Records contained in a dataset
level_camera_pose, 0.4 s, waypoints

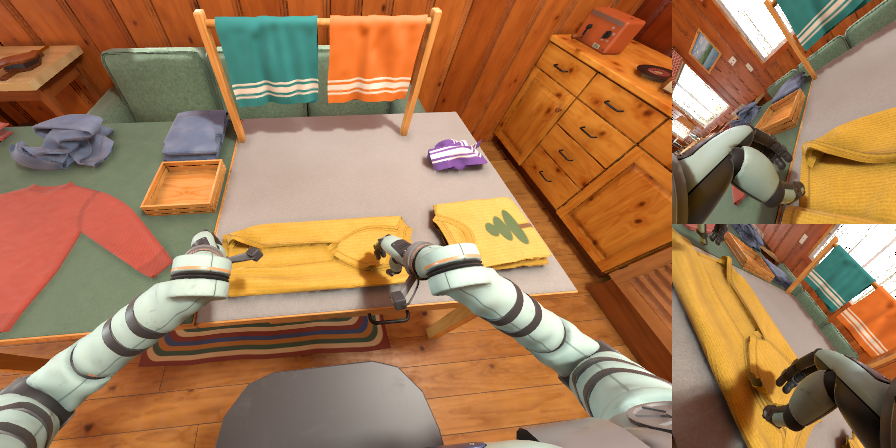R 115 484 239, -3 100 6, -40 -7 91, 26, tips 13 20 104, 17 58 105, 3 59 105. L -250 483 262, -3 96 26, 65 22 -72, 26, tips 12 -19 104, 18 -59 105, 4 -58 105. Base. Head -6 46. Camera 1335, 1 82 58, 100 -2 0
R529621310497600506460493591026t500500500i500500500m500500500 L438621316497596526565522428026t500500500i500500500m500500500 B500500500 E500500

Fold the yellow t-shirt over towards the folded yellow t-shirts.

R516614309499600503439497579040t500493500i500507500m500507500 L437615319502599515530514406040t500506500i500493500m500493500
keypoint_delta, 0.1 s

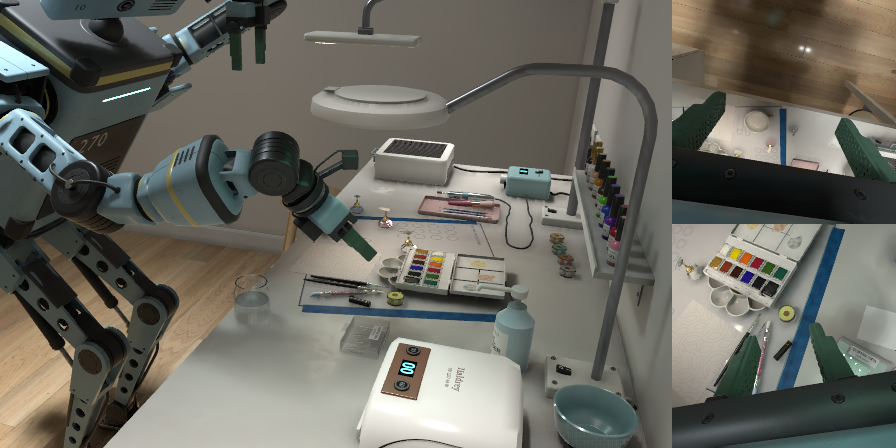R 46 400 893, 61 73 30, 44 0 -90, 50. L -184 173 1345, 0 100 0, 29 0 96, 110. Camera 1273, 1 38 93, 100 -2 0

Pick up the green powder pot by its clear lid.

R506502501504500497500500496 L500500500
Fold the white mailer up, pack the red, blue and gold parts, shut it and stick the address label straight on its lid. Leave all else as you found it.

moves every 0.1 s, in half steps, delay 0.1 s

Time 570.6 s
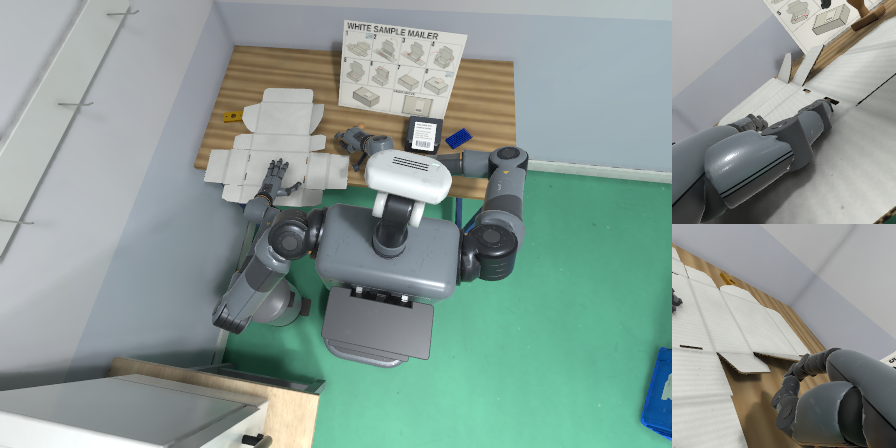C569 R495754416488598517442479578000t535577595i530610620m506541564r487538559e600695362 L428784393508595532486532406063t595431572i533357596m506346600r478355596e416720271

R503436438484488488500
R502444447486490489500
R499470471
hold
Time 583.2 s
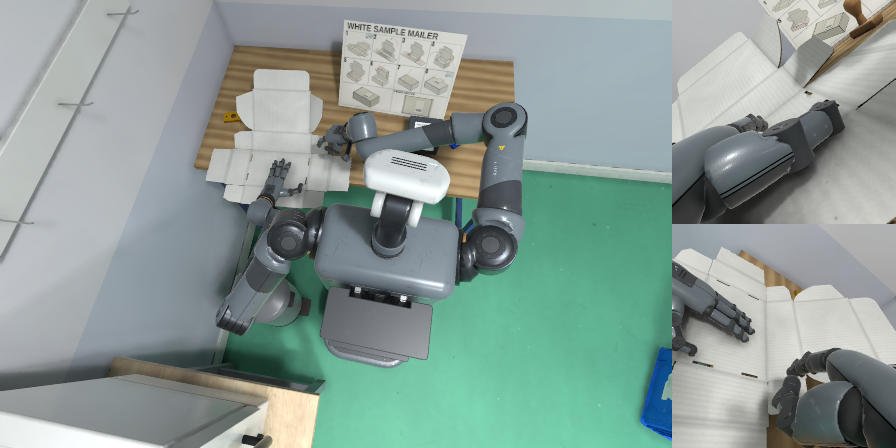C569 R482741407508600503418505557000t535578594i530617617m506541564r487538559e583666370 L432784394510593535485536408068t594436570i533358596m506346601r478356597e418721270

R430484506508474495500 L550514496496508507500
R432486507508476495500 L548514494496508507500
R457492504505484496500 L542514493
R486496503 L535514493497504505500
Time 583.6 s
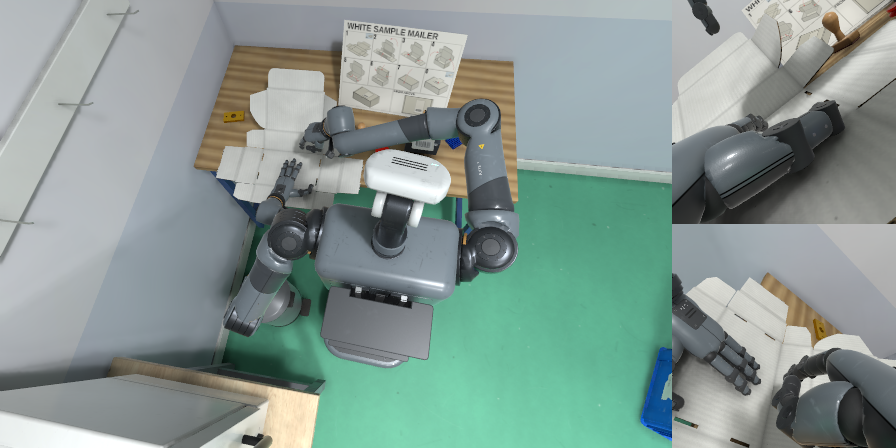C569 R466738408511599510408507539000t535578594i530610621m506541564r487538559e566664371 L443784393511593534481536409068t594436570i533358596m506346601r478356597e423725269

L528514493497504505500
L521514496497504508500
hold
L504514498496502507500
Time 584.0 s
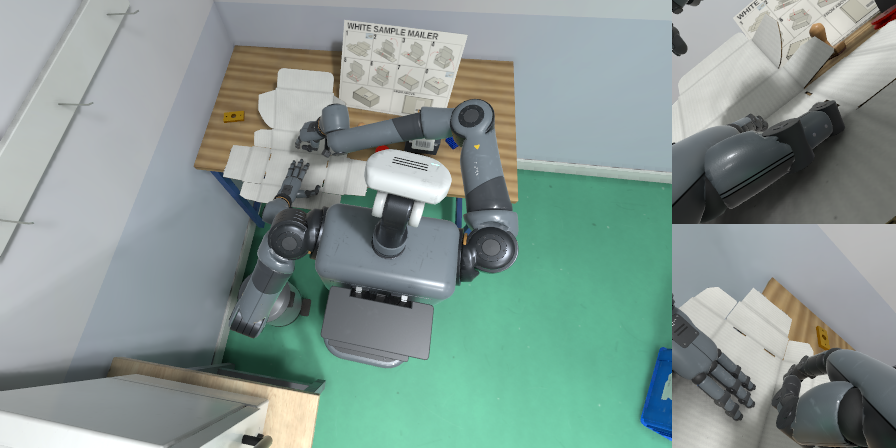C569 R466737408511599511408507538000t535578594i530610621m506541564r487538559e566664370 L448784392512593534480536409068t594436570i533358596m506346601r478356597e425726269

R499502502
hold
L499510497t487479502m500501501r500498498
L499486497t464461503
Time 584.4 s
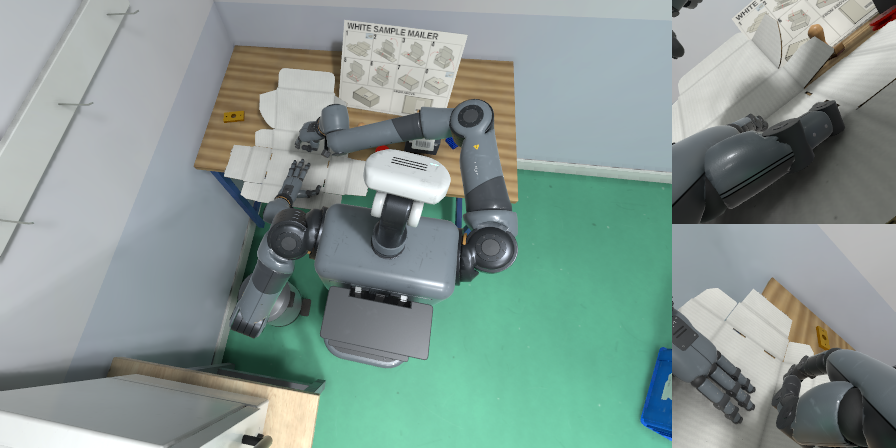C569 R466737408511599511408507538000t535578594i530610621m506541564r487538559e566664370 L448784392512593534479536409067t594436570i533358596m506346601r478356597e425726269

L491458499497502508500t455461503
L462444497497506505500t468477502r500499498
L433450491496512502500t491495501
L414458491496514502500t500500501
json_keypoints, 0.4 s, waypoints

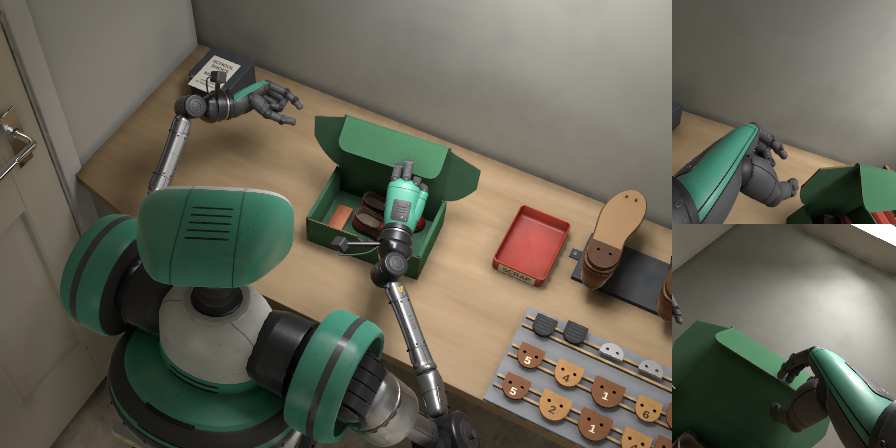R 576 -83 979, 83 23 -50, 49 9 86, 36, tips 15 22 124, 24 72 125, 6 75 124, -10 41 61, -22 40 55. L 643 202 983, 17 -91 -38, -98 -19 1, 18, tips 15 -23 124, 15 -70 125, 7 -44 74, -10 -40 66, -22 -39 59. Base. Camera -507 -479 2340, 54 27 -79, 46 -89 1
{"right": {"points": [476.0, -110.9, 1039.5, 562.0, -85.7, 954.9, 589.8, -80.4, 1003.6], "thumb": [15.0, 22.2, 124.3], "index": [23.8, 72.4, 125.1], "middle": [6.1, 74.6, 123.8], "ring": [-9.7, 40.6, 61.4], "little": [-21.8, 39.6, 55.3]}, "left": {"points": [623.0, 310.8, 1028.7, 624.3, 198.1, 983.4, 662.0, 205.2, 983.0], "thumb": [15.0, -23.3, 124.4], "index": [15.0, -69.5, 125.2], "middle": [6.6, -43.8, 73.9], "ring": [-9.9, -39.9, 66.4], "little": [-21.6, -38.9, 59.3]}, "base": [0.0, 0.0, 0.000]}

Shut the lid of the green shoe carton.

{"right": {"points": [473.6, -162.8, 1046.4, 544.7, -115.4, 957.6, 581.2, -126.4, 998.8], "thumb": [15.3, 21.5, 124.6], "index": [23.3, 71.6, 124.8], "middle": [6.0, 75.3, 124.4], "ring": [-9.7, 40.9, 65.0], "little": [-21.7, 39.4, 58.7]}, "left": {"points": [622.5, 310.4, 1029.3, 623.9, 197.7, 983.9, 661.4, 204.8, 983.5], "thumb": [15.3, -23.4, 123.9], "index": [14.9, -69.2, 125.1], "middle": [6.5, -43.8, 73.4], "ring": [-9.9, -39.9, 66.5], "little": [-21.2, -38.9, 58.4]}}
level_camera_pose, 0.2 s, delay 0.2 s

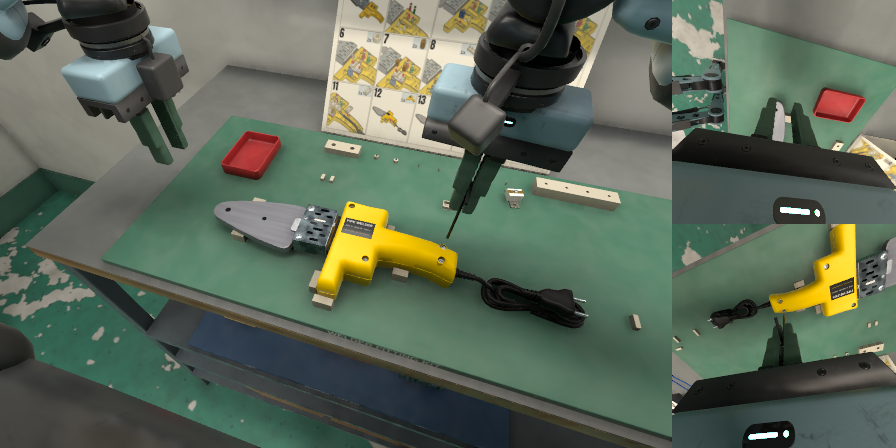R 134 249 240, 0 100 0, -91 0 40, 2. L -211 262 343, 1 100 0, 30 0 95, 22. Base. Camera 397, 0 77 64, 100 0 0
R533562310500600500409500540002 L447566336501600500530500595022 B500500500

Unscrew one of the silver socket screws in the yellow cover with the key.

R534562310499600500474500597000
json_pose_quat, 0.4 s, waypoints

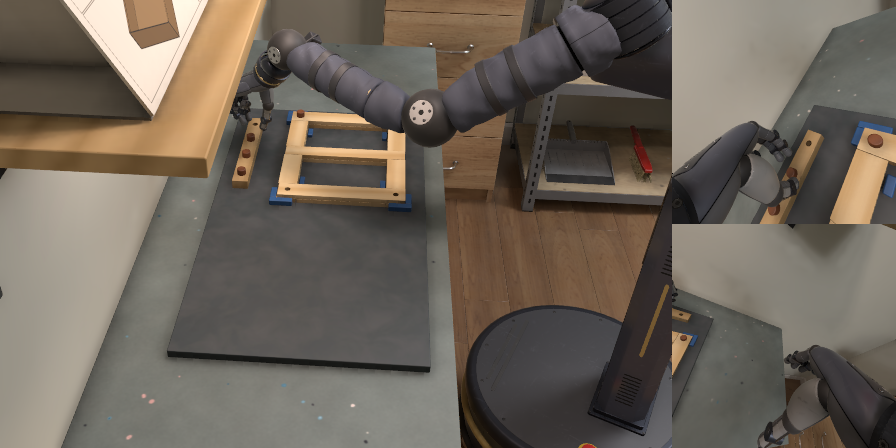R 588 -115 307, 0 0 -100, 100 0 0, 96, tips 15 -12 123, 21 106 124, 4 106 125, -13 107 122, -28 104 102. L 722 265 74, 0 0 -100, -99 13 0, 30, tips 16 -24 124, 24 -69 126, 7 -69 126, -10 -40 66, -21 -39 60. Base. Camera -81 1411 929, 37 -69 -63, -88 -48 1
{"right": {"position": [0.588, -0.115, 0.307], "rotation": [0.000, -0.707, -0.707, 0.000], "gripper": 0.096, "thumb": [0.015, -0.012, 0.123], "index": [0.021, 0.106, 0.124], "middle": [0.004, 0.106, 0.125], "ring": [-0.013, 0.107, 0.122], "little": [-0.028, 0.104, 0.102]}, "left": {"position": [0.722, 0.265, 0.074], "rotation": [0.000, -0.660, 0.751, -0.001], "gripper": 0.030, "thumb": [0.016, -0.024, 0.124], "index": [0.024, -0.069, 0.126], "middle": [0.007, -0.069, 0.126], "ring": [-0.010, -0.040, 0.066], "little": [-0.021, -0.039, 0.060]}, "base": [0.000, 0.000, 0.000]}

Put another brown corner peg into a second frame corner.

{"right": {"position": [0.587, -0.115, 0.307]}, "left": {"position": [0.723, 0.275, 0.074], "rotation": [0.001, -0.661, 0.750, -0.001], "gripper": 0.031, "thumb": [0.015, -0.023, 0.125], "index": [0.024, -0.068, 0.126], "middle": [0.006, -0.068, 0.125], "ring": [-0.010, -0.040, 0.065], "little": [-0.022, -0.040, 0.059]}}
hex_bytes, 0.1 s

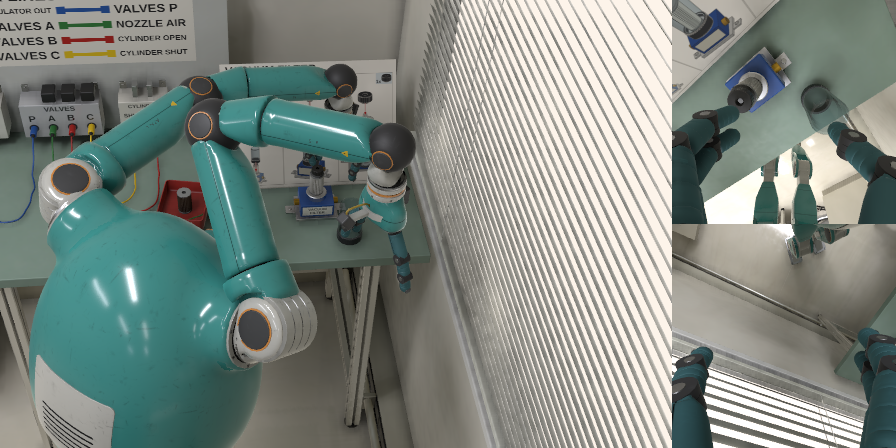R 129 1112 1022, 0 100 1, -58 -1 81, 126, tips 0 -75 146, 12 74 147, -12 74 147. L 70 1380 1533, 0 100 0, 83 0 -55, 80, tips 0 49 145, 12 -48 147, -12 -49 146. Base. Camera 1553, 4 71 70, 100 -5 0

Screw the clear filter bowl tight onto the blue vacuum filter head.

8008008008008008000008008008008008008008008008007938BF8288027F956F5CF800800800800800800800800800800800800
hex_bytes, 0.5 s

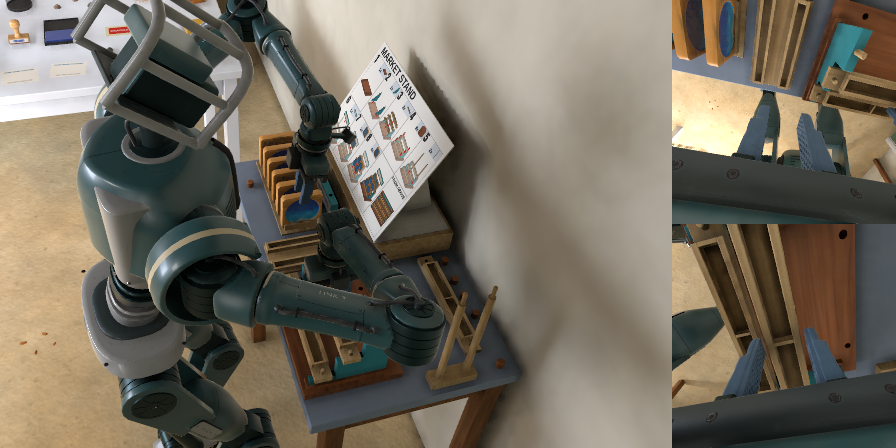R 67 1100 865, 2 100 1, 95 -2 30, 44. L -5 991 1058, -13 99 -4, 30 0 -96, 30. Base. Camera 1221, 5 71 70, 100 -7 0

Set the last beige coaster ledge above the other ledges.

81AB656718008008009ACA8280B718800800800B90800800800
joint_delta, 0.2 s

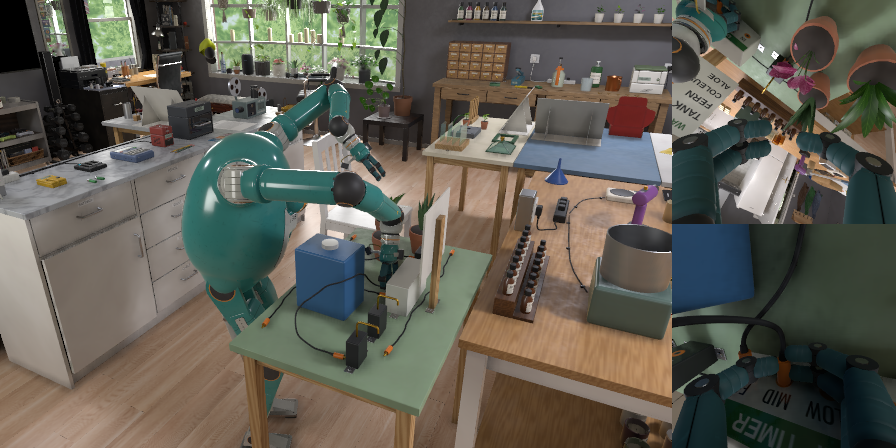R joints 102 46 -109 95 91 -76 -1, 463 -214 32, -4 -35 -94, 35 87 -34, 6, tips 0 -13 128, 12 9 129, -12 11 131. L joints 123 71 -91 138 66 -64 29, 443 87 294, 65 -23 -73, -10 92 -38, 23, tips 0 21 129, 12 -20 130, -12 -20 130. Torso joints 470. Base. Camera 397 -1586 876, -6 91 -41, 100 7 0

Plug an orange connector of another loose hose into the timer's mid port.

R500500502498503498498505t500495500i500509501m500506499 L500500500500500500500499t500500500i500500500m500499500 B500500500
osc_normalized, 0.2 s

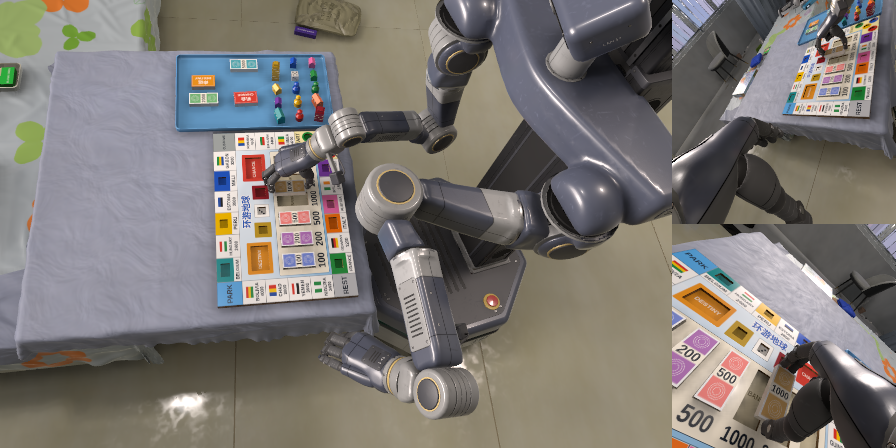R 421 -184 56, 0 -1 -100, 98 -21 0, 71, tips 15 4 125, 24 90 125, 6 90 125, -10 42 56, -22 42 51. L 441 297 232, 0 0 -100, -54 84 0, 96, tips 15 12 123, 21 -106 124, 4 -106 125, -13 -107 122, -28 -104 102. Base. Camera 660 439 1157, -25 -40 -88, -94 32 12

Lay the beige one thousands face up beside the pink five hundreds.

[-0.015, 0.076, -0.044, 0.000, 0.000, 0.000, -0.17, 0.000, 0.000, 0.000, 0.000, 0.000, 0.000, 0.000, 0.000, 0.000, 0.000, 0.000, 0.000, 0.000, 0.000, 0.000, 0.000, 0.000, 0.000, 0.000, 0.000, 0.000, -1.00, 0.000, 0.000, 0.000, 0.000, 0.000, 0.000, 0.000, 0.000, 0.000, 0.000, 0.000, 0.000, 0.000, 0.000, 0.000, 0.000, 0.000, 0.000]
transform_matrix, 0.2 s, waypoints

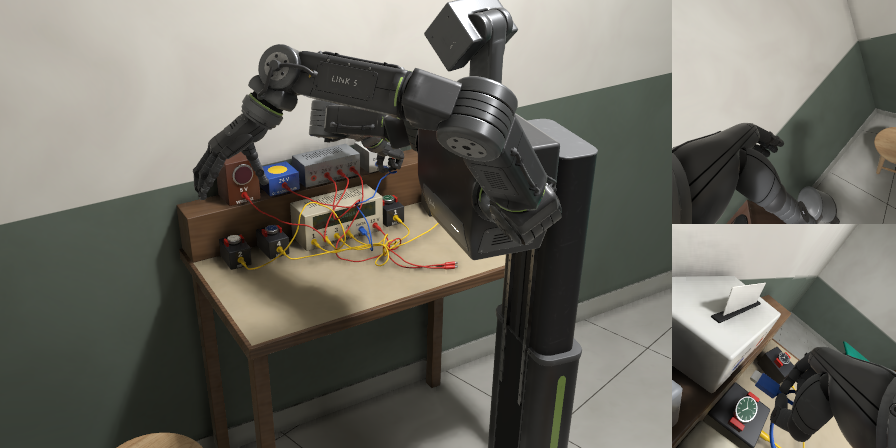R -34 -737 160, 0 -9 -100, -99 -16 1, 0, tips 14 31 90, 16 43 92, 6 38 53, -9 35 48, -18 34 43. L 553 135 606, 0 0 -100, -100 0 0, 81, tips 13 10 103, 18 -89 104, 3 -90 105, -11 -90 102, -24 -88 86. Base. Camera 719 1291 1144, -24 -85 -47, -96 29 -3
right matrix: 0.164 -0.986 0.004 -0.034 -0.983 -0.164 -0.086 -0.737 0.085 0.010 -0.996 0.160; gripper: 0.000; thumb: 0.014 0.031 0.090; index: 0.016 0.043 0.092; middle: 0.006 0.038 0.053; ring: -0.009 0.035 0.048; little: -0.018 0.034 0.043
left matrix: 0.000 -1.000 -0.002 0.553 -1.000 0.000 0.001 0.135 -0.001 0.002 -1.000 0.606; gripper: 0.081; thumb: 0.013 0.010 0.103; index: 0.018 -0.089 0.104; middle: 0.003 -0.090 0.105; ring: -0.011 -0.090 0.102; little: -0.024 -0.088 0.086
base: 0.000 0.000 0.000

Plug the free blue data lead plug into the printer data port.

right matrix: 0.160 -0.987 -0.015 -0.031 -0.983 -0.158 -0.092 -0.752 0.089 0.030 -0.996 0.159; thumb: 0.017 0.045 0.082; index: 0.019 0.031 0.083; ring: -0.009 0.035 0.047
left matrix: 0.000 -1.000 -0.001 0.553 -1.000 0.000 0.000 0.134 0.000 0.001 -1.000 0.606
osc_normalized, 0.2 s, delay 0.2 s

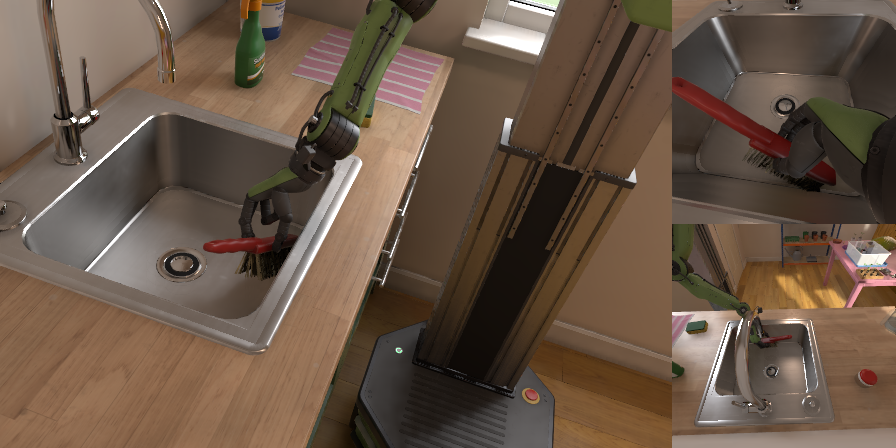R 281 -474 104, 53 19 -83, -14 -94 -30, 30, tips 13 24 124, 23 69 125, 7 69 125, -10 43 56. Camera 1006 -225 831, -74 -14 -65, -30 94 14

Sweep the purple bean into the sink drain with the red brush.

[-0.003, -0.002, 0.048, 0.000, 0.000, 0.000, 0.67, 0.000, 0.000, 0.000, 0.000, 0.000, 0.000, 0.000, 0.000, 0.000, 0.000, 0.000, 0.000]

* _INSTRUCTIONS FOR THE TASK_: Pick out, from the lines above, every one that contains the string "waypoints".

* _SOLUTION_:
level_camera_pose, 0.4 s, waypoints
json_keypoints, 0.4 s, waypoints
json_pose_quat, 0.4 s, waypoints
transform_matrix, 0.2 s, waypoints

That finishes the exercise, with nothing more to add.